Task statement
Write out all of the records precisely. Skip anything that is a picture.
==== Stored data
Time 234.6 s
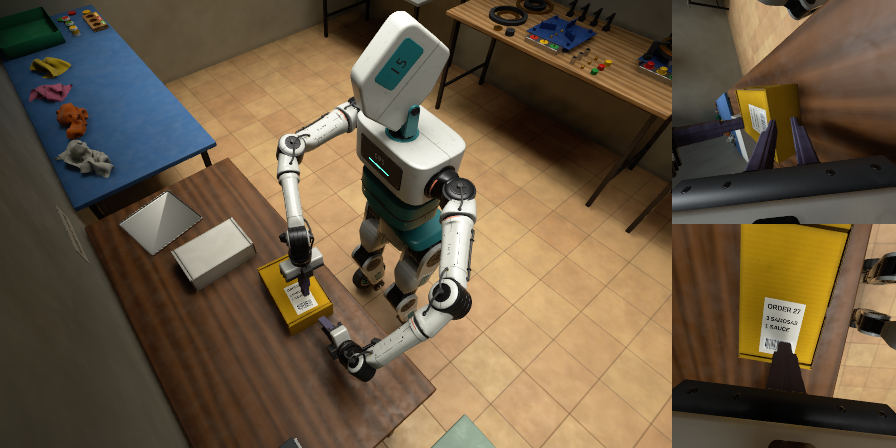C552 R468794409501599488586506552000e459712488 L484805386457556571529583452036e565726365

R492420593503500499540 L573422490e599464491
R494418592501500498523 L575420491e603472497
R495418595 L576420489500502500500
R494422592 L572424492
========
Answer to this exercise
Time 234.6 s
C552 R468794409501599488586506552000e459712488 L484805386457556571529583452036e565726365

R492420593503500499540 L573422490e599464491
R494418592501500498523 L575420491e603472497
R495418595 L576420489500502500500
R494422592 L572424492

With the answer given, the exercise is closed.